Last year, some retailers and manufacturers posted strong results. Best Buy ( BBY), for instance, saw sales jump 9% in its fourth quarter, and Apple's ( AAPL) earnings quadrupled, thanks to booming sales of its iPod digital music players.

But other electronics makers and tech companies missed out on the holiday cheer.

Sony ( SNE) and Microsoft, for instance, were unable to meet strong demand for their game consoles. Thanks to the hardware shortages, video-game sales also proved disappointing during the holiday season.

Before Hurricane Rita hit, Ernst & Young predicted that overall retail sales would grow 6% to 7% this holiday season. But McIntosh says that forecast is now in doubt after Rita delayed rebuilding efforts.

McIntosh worries about the psychological effect on consumers if, come holiday season, the focus is still on the devastation wrought by the hurricanes rather than on the rebuilding effort.

And he has other concerns. Consumers might be able to swallow higher gasoline prices, because gasoline is a much smaller portion of consumer spending than it was 25 years ago. But higher oil prices are likely to translate into significantly higher heating bills this winter, which could take a much bigger bite out of consumers' wallets.

If there's an early cold snap and consumers get their heating bills before the holiday season, they could react by curtailing holiday spending, he says.

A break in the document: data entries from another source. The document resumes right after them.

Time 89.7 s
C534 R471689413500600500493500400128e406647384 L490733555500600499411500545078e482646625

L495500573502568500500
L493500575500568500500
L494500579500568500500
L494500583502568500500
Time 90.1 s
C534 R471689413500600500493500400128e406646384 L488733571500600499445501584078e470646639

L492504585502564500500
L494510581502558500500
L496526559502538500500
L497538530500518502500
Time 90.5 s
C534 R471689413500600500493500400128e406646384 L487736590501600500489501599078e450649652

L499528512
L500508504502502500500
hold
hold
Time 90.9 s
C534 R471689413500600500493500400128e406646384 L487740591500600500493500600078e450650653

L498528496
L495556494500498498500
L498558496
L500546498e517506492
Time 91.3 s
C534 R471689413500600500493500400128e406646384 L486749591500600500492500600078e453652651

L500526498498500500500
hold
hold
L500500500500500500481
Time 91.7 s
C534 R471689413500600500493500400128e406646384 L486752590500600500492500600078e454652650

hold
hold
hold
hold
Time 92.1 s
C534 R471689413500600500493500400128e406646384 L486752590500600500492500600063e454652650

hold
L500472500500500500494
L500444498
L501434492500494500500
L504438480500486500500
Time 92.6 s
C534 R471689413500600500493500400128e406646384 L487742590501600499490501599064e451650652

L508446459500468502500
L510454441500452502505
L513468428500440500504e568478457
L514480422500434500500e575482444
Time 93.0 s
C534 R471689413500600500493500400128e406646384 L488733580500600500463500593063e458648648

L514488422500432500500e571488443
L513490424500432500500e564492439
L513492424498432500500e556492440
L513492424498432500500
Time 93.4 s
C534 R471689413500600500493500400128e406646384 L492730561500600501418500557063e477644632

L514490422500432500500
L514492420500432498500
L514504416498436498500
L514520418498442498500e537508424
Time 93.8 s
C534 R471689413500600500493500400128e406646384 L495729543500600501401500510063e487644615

Heating bills "are much less discretionary and have a bigger effect on people" than gasoline costs, he says.

Still, not everyone is gloomy. Johnson, for instance, believes that there's little chance that holiday spending will fall year over year. And he's predicting double-digit percentage increases in electronics shipments.

Consumers have been shifting their spending from apparel and toys into electronics and other long-lasting goods, he says.

"Eight-year-old kids -- they don't want Barbie anymore. They want to own a cell phone," he says.

The consumer outlook was similarly gloomy following the Sept. 11 terrorist attacks in 2001, says Richard Hastings, a retail analyst with Bernard Sands, a credit rating agency. But spending rebounded that holiday season and could well do so this year.

"As soon as the weather cools off and the leaves turn golden-amber, you will see the first signs that, despite some damage to momentum, the spending train is still on track," he says.

"If the industry can come out with the right combination of new products and promotions, then the electronics story will go smoothly."

Still, even Hastings and Johnson are cautious, saying that electronics retailers may have to turn to costly promotions to pull in customers. And the risk remains that things could turn out much worse than they expect.

"The mood has become volatile to the downside. 'Volatile' is the key word, since it is not clear how far we will go from the psychological to the actual," Hastings says.